A policy can be deterministic or stochastic.
Deterministic policy
A deterministic policy is usually denoted by \(\mu\) : \[ a_t=\mu\left(s_t\right) . \]
Stochastic policy
A stochastic policy is usually denoted by \(\pi\) : \[ a_t \sim \pi\left(\cdot \mid s_t\right) . \] In this case, at state \(s\), the probability of choosing action \(a\) is \(\pi(a \mid s)\). It holds that \(\sum_{a \in \mathcal{A}(s)} \pi(a \mid s)=1\) for any \(s \in \mathcal{S}\).
It is preferrable to use \(\pi\) because stochastic policies are more common.
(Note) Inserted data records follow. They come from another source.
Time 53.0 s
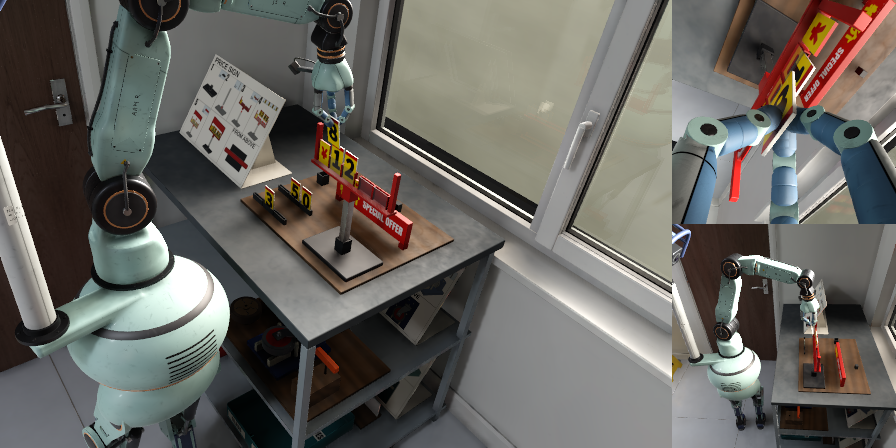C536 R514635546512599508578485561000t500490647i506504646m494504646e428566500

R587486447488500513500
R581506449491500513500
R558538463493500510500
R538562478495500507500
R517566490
Meanwhile, the policies are often parameterized, the parameters are commonly denoted as \(\theta\) or \(\phi\) and are written as a subscript on the policy symbol:
\[ \begin{aligned} a_t & = \mu_{\theta}(s_t) \\ a_t & \sim \pi_{\theta}(\cdot | s_t). \end{aligned} \]
Reward
After executing an action at a state, the agent obtains a reward, denoted as \(r\), as feedback from the environment.
The reward is a function of the state \(s\) and action \(a\). Hence, it is also denoted as \(r(s, a)\). Its value can be a positive or negative real number or zero.
In the grid world example, the rewards are designed as follows:
- If the agent attempts to exit the boundary, let \(r_{\text {boundary }}=-1\).
- If the agent attempts to enter a forbidden cell, let \(r_{\text {forbidden }}=-1\).
- If the agent reaches the target state, let \(r_{\text {target }}=+1\).
- Otherwise, the agent obtains a reward of \(r_{\text {other }}=0\).
Trajectory
A trajectory \(\tau\) is a state-action chain \(\tau = (s_1, a_1, s_2, a_2, ...)\).
Note that the trajectory is based on some policy \(\pi\), since at every state, the agent selects action based on its policy.
Return
We also define the return of a trajectory as the sum of all the rewards collected along the trajectory. It's undiscounted. However, it's more common to consider discounted return with a discount rate \(\gamma \in (0,1)\):
Consider a trajectory: \[ S_t \xrightarrow{A_t} R_{t+1}, S_{t+1} \stackrel{A_{t+1}}{\longrightarrow} R_{t+2}, S_{t+2} \stackrel{A_{t+2}}{\longrightarrow} R_{t+3}, \ldots \]
The (often discounted) return is denoted as \(G_t\): \[ \begin{aligned} G_t & =R_{t+1}+\gamma R_{t+2}+\gamma^2 R_{t+3}+\ldots \\ & =R_{t+1}+\gamma\left(R_{t+2}+\gamma R_{t+3}+\ldots\right) \\ & =R_{t+1}+\gamma G_{t+1} . \end{aligned} \]
Returns are also called total rewards or cumulative rewards. \[ s_1 \underset{r=0}{\stackrel{a_2}{\longrightarrow}} s_2 \underset{r=0}{\stackrel{a_3}{\longrightarrow}} s_5 \underset{r=0}{\stackrel{a_3}{\longrightarrow}} s_8 \underset{r=1}{\stackrel{a_2}{\longrightarrow}} s_9 . \]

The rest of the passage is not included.